Ustawa dotycząca ratyfikacji Funduszu Odbudowy Unii Europejskiej została podpisana przez prezydenta Niemiec Franka-Waltera Steinmeiera. Wcześniej Federalny Trybunał Konstytucyjny odrzucił zarzuty prawne przeciwko finansowanemu z długu planowi inwestycyjnemu.
Tym samym ze strony Niemiec nic nie stoi już na przeszkodzie, aby UE przeznaczyła 750 mld euro na fundusz odbudowy.
Skarga konstytucyjna
W środę niemiecki Federalny Trybunał Konstytucyjny odrzucił zarzuty prawne przeciwko finansowanemu z długu planowi inwestycyjnemu.
Bundestag większością dwóch trzecich głosów zatwierdził 25 marca wspólne zaciągnięcie przez kraje UE pożyczki na fundusz odbudowy, Bundesrat uczynił to dzień później. Jednak jeszcze tego samego dnia grupa skupiona wokół założyciela prawicowo-populistycznej Alternatywy dla Niemiec (AfD) Bernda Luckego złożyła w Karlsruhe wniosek nadzwyczajny i skargę konstytucyjną.

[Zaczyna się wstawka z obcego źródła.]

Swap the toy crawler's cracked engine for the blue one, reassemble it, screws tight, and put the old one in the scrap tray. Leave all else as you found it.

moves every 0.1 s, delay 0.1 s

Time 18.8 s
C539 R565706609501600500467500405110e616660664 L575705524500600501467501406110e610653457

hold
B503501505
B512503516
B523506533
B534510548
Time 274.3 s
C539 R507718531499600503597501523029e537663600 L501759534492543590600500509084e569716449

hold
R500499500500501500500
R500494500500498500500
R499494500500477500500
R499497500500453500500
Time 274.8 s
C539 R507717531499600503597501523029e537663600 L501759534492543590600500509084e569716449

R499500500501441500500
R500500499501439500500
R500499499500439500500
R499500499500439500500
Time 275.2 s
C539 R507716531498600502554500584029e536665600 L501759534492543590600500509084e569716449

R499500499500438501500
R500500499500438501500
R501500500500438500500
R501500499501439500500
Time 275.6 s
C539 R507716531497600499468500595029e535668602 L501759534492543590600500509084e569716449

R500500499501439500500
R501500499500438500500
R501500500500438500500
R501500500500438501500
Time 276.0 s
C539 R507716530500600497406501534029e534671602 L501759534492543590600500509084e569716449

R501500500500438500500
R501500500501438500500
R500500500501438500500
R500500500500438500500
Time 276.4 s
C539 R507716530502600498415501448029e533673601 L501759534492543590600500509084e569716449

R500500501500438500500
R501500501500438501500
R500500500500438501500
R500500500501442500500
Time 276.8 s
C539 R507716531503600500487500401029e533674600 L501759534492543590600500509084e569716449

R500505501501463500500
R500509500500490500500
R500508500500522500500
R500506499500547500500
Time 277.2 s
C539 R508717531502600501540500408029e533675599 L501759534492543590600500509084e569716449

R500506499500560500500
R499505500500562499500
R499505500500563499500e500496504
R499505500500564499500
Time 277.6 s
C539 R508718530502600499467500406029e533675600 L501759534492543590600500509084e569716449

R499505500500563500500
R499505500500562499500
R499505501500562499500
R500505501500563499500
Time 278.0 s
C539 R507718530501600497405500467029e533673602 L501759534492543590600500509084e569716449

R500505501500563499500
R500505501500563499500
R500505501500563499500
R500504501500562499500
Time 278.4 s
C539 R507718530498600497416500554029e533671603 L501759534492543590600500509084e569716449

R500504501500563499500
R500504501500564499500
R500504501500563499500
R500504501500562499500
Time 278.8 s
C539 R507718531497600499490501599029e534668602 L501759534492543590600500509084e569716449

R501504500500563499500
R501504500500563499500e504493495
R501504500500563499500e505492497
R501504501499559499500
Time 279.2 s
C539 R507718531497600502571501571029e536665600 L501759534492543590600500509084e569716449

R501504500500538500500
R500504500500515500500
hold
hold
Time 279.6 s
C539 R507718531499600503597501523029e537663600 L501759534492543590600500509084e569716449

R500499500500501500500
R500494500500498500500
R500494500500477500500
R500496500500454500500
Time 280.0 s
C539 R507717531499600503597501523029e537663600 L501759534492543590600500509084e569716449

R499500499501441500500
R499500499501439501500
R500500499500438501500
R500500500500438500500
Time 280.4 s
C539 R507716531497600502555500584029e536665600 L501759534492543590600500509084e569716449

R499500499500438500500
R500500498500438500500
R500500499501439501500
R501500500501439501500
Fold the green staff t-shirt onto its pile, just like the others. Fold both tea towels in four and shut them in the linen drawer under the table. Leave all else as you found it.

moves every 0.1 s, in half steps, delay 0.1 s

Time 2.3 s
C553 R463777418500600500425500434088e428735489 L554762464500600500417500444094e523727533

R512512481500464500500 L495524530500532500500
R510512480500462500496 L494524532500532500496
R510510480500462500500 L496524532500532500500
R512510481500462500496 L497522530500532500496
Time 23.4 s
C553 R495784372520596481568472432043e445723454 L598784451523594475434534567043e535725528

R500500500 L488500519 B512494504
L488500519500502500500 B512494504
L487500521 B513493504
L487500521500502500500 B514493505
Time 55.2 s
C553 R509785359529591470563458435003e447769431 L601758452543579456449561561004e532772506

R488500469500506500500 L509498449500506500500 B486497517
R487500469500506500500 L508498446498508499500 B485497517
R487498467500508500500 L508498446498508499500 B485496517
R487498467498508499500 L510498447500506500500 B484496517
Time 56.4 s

W związku z tym TK zakazał prezydentowi federalnemu podpisywania traktatu do czasu rozpatrzenia wniosku nadzwyczajnego. W środę TK podjął rozstrzygającą decyzję, dzięki której prezydent mógł dziś podpisać ustawę.
Fundusz Odbudowy
Unia Europejska zdecydowała w lipcu 2020 r. o nowym budżecie o bezprecedensowej wysokości 1,8 bln euro do 2027 r. Bardzo znaczna część tej kwoty – 750 mld euro, przeznaczona jest na pomoc gospodarkom w pandemii COVID-19. Państwa członkowskie mają otrzymać część tych pieniędzy w formie dotacji, a część w postaci pożyczek.
Jednak Komisja Europejska może rozpocząć zaciąganie pożyczek i dokonywanie płatności dopiero po ratyfikowaniu decyzji przez wszystkie 27 krajów UE.
Rząd Mateusza Morawieckiego w ubiegłym tygodniu miał po raz kolejny zająć się projektem ustawy o ratyfikacji zwiększenia zasobów własnych UE. Projekt został jednak zdjęty z porządku obrad rządu. W Zjednoczonej Prawicy nie ma w tej sprawie zgody – projektowi sprzeciwia się Solidarna Polska. Oficjalnej decyzji w sprawie głosowania nad ratyfikowaniem decyzji o zwiększeniu zasobów własnych nie podjęły kluby KO i Lewicy, a PSL uzależnia poparcie od przyjęcia warunków ugrupowania.
- Ja mam nadzieję i tutaj rząd apeluje do parlamentu o przegłosowanie tych regulacji dotyczących środków własnych, bo to one otwierają drzwi nie tylko do Krajowego Programu Odbudowy (to polski plan na wydanie środków z unijnego Funduszu Odbudowy), ale również do umowy partnerstwa, czyli wszystkich środków unijnych – powiedział w czwartek premier Mateusz Morawiecki.
Z 58,1 mld euro (ok. 260 mld zł), które wynegocjowała Polska w ramach Funduszu Odbudowy, 24 mld euro to dotacje bezzwrotne, a 34 mld euro – pożyczki.